E, se o consumidor confia, é porque do outro lado do balcão a confiança se constrói. “Os comerciantes sabem muito bem o que é a metrologia, sabem que nós fazemos falta”, acredita o aferidor municipal.

A gerir uma confeitaria com 75 anos na Baixa do Porto, Elisa Bessa habituou-se desde cedo a ver os homens da mala preta a entrar em direção à balança onde se pesam os doces. Primeiro as analógicas, de peso, na altura do pai e que agora só servem para exposição, e depois a digital.
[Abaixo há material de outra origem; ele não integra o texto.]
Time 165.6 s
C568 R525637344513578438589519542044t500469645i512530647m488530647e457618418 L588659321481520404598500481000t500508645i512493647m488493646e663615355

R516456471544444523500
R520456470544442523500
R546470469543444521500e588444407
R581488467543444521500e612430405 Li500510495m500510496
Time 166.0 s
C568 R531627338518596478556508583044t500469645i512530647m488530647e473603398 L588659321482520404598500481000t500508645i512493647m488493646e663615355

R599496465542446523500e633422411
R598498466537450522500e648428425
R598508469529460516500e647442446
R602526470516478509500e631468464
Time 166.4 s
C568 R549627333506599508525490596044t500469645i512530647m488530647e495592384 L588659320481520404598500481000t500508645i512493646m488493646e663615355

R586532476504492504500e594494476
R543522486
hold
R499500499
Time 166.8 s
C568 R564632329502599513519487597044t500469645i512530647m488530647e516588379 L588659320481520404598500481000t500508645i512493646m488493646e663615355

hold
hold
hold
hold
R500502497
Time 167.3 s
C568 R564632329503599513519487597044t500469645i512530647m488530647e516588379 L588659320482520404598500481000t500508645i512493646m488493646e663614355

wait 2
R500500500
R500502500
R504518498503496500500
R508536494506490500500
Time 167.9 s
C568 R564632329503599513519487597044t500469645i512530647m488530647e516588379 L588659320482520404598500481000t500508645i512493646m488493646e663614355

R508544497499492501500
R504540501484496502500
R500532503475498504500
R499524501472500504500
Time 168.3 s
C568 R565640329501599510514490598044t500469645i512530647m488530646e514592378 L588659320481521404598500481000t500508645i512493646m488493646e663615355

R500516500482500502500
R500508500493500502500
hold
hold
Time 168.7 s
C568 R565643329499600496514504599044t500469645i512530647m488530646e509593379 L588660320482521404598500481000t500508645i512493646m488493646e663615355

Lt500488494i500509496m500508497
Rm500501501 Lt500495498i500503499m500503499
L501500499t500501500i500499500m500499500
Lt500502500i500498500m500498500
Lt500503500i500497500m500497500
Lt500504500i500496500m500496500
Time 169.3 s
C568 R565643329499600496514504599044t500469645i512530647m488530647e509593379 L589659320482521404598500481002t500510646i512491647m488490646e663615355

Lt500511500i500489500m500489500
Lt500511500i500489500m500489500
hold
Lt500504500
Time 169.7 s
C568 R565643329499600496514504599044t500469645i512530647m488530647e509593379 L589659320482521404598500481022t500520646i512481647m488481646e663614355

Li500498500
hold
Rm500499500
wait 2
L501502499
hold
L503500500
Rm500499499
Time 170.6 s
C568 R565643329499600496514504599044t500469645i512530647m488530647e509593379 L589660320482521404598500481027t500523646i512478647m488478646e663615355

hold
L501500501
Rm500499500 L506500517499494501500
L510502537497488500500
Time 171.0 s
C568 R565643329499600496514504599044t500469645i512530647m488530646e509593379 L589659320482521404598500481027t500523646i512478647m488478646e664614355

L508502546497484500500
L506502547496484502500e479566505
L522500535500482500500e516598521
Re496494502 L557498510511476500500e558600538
Primeiro há que confirmar que a balança está nivelada, sem pender para nenhum dos lados. Depois, um a um, os pesos são colocados até aos oito quilos. As subcargas, que funcionam ao grama, vão ao pormenor e aferem a sensibilidade do equipamento com um nível de precisão máxima. Tudo verificado e aprovado para mais 365 dias de pesagens.

A proprietária assume que este serviço de metrologia, além de se ter “vindo a modificar muito”, sendo “mais transparente e eficiente”, “dá-nos confiança”. Dá confiança “a quem vem consumir, porque sabe que não haverá enganos”, mas também a quem gere os negócios porque “mesmo surgindo a situação de as pessoas acharem que algo foi mal pesado, sabemos que temos o selo de garantia de que o serviço é vistoriado”.